To deploy Kyvos, ensure that the following Microsoft Resource Providers are registered at the subscription level.

To learn about how to verify and register Resource Provider, see the Verifying and Registering Microsoft Providers section. 

Important

If you are unable to register Microsoft Resource Providers, contact your Azure Account Administrator to do so. 

Microsoft Resource Providers

  • Microsoft.Storage 

  • Microsoft.Compute

  • Microsoft.ManagedIdentity

  • Microsoft.Network

  • Microsoft.KeyVault

  • Microsoft.insights

  • Microsoft.Web

  • Microsoft.Databricks

Network Configurations 

For existing virtual network, you must have the following permissions on the existing network:

Note

This is not required if you are creating network resources using the Kyvos provided template.

  • Network/virtualNetworks/subnets/read

  • Network/virtualNetworks/read

  • Network/virtualNetworks/subnets/joinViaServiceEndpoint/action

  • Network/virtualNetworks/subnets/write

  • Network/virtualNetworks/subnets/join/action

OR

The Network Contributor role must be assigned to the user. See the Configuring Roles for Deployment User section for details on creating and assigning roles.

Prerequisites

  1.  Two subnets must be available for the deployment of Kyvos. These subnets must be within the required CIDR Range for the deployment of Kyvos Azure Marketplace:

    1. Subnet for Kyvos Instances: /16 to /26

    2. Subnet for Application Gateway: /16 to /27

  2. No subnet delegations attached to any of the subnets.

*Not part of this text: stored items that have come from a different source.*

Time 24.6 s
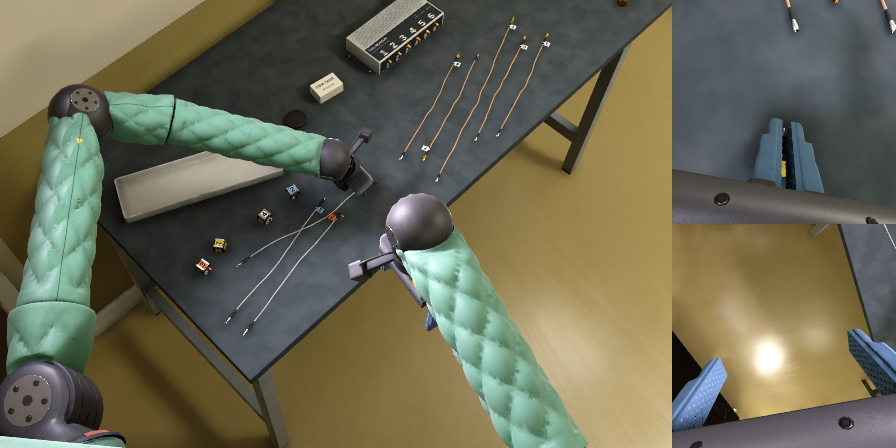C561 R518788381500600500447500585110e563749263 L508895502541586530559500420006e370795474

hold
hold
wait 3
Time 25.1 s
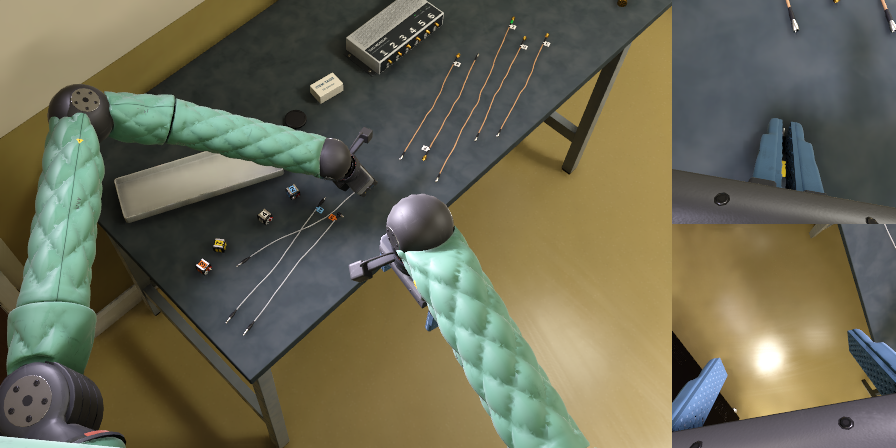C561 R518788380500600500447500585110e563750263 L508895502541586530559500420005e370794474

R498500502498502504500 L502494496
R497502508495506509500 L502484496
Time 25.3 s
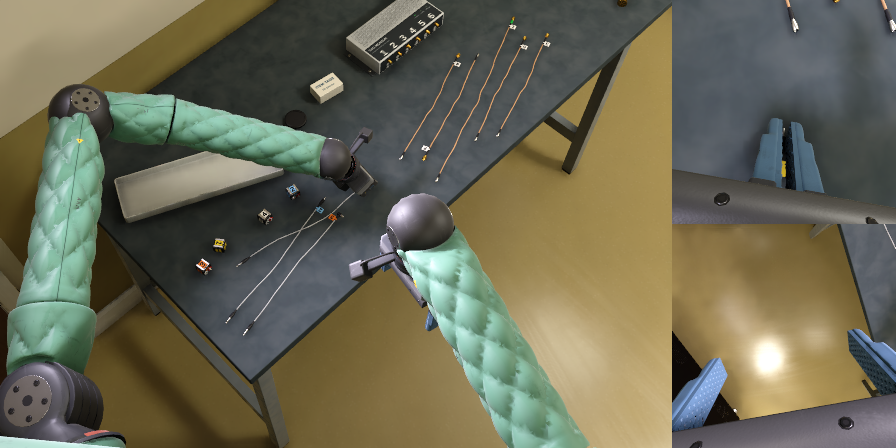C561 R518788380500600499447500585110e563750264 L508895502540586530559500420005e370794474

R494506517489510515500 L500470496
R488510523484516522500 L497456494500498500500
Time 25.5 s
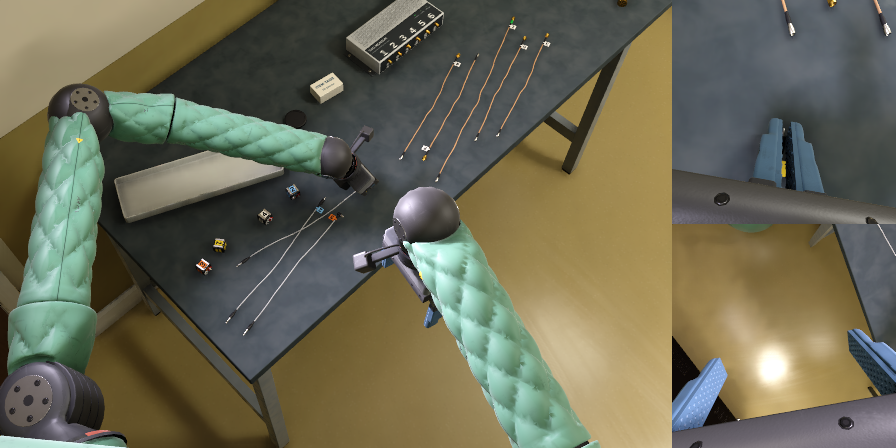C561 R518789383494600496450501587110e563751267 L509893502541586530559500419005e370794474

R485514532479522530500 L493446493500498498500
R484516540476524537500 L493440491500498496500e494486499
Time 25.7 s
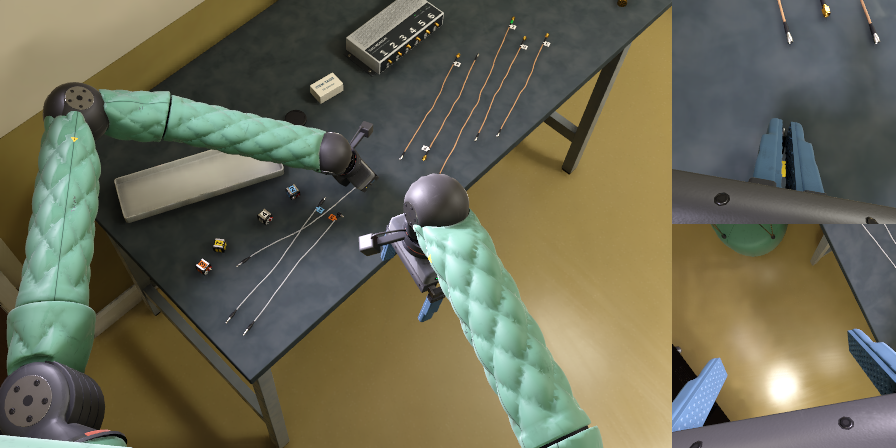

  3. Service Endpoints are required on the Subnet for Kyvos Instances:

    1. Azure Storage (Microsoft.Storage): This model secures and controls the level of access to your storage accounts so that only applications requesting data over the specified set of networks or through the specified set of Azure resources, can access a storage account.

    2. Azure Key Vault (Microsoft.KeyVault): The virtual network service endpoints for Azure Key Vault allow you to restrict access to a specified virtual network and a list of IPv4 (Internet Protocol version 4) address ranges.

    3. Azure App Service (Microsoft.Web): By setting up access restrictions, you can create a priority-ordered allow/deny list to control network access to your application.

Databricks Configurations

The Kyvos application requires a Databricks cluster for processing semantic models and data profiling jobs.

Note

  • You must have access to the existing Databricks workspace, or you can create a new one. Refer to Microsoft documentation to create an Azure Databricks workplace. 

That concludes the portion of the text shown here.